Violence against women is not incidental to crises – it is one of their defining features. In conflict zones, displacement camps and even supposed safe spaces, women and girls face daily threats to their dignity and security. Those with disabilities and adolescent girls face even greater risks.
Yet while gender-based violence in conflict is increasing, services to meet the demand remain underfunded. Defense budgets grow while peacebuilding funds shrink, and women’s rights continue to erode. Women’s civil society groups, including peacebuilders, are excluded from decision-making, attacked and underfunded.
Despite these challenges, women are powerful first responders. They mobilize protection and aid, negotiate access in war zones, mediate local conflicts, and help rebuild fractured societies – often with minimal support or recognition. Above all, they demand not sympathy but accountability, insisting that peace is not merely the absence of war but the presence of justice, safety and care.
Through the UN Central Emergency Response Fund (CERF) and Country-Based Pooled Funds (CBPFs), OCHA has supported gender-based violence prevention, safe spaces and survivor services. But the scale of need far outpaces available resources. Half of women-led organizations in conflict settings may shut down within six months due to global funding cuts. Without urgent investment, the infrastructure for protection and feminist peacebuilding risks collapse.

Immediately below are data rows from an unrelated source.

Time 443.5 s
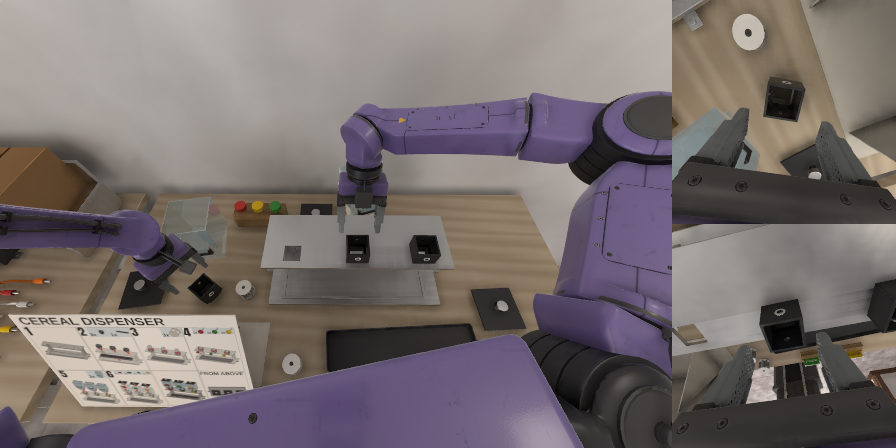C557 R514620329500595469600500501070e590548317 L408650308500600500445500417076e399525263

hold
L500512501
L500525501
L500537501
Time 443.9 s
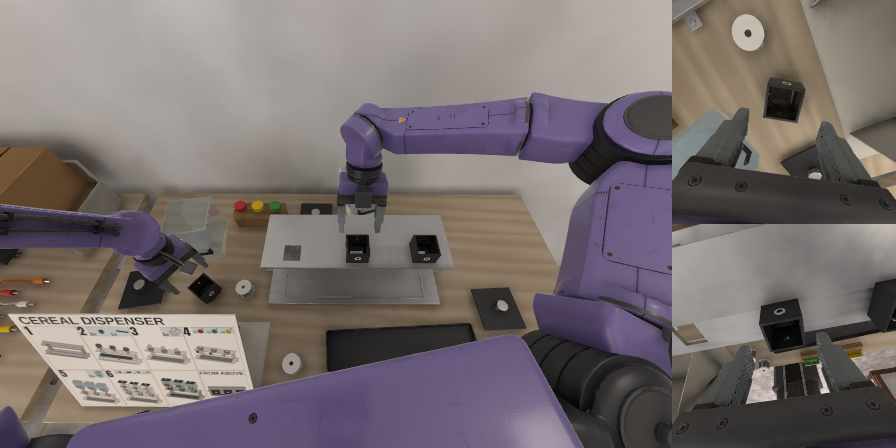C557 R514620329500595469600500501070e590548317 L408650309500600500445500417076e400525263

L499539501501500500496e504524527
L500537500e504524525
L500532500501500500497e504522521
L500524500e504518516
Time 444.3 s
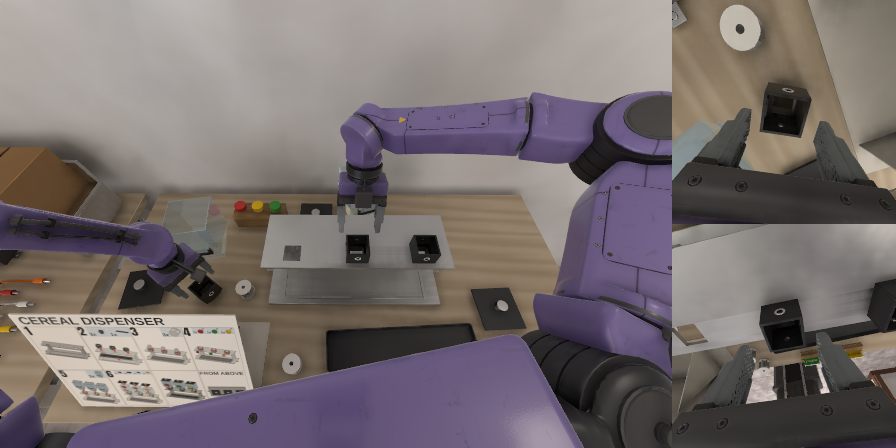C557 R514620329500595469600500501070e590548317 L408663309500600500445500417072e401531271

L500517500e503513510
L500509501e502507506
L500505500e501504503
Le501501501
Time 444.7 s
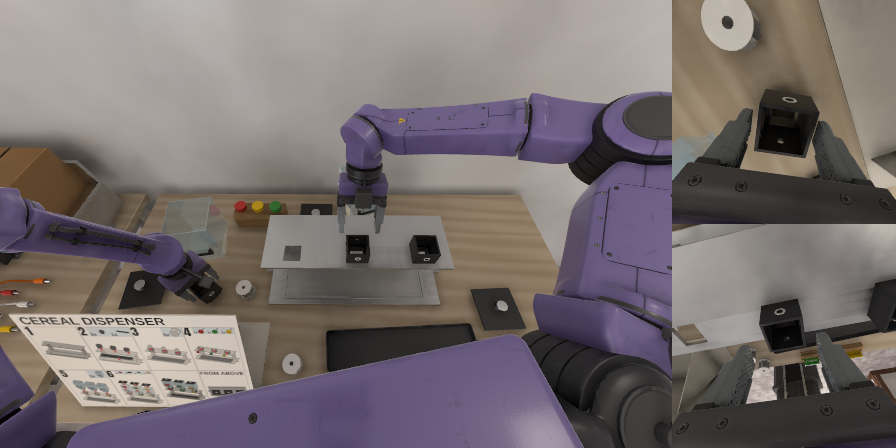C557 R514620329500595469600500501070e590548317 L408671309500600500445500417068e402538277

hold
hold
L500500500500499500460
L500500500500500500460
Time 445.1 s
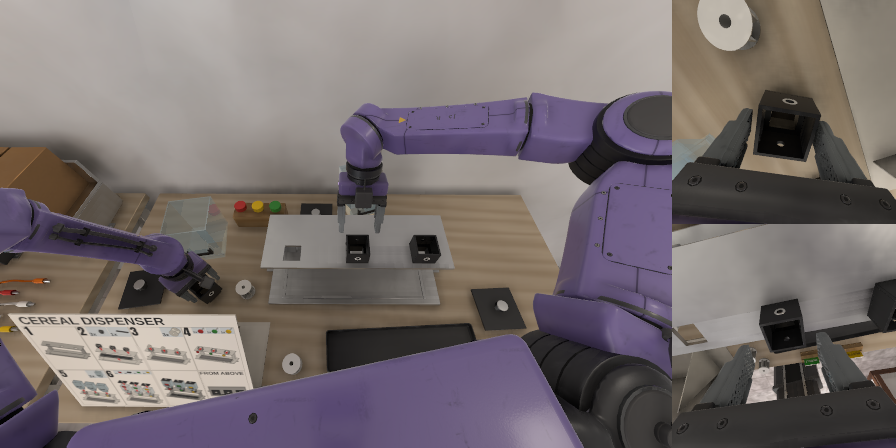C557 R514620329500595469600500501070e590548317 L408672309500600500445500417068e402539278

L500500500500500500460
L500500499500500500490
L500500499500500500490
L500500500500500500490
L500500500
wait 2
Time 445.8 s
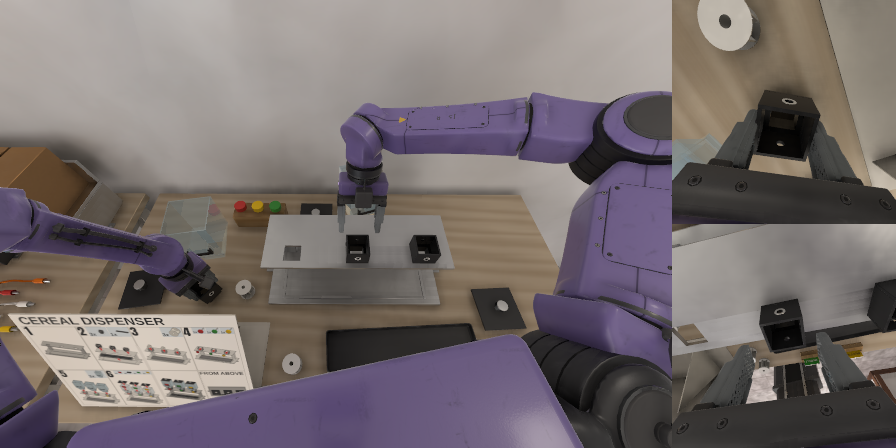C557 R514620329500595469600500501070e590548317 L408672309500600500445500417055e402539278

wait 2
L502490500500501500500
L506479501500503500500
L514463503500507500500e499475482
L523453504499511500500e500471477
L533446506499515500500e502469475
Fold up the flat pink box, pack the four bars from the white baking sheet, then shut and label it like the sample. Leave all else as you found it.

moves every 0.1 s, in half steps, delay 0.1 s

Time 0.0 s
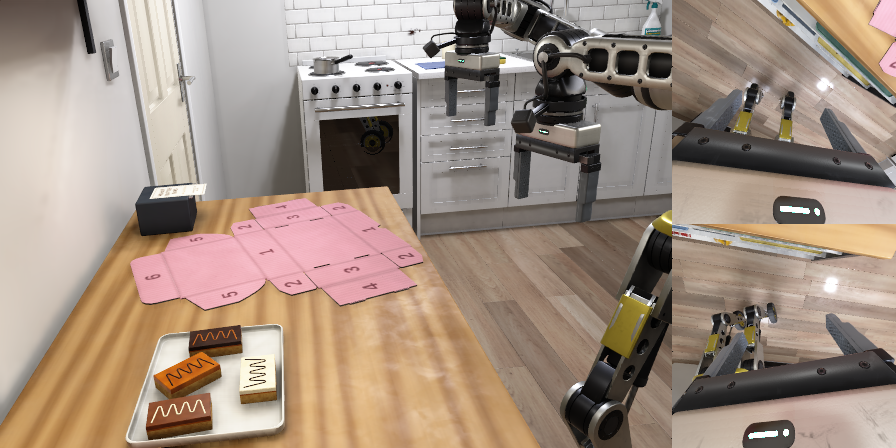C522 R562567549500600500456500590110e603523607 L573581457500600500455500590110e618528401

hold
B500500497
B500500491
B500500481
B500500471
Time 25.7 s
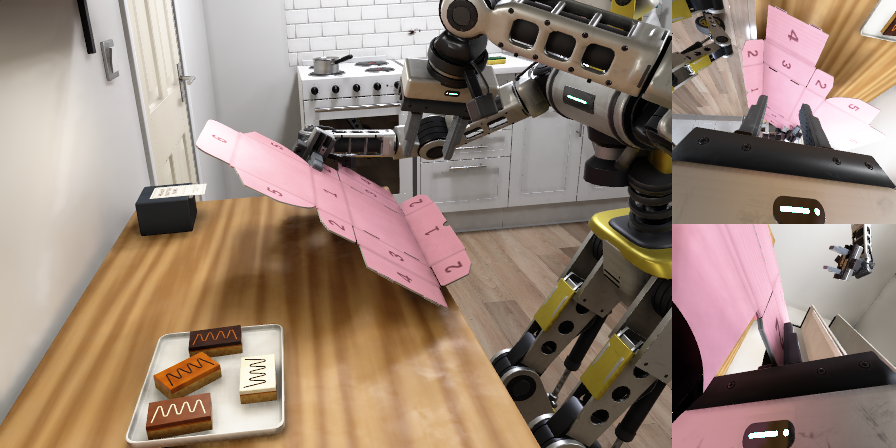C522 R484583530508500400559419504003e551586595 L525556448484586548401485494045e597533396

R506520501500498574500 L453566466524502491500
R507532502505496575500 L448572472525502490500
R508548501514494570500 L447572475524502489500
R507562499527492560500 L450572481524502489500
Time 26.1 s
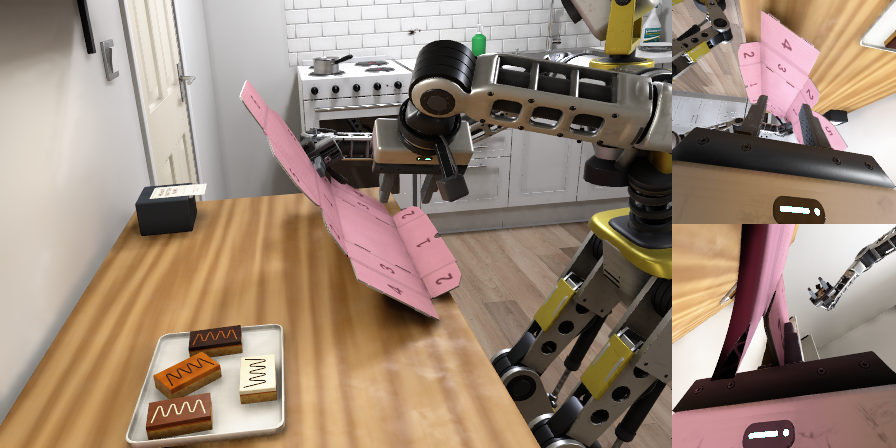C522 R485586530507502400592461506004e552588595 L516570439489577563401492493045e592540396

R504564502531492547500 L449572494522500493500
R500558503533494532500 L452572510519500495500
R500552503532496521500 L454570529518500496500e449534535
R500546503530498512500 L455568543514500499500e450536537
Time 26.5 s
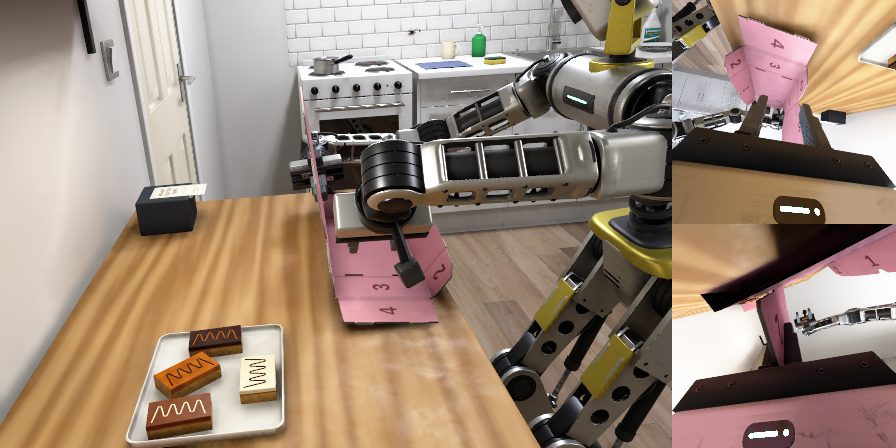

The Humanitarian Reset offers a chance to shift power and priorities. It calls for violence against women to be recognized not as collateral damage but as a systemic failure. It advocates predictable, multi-year funding for women-led organizations, survivor-centered approaches and feminist solutions that dismantle the patriarchal systems that sustain violence.
The system must not fail women and girls. It must protect their rights and strengthen their agency. The Humanitarian Reset provides the roadmap, and OCHA’s funds provide the mechanism. Now we must turn rhetoric into action.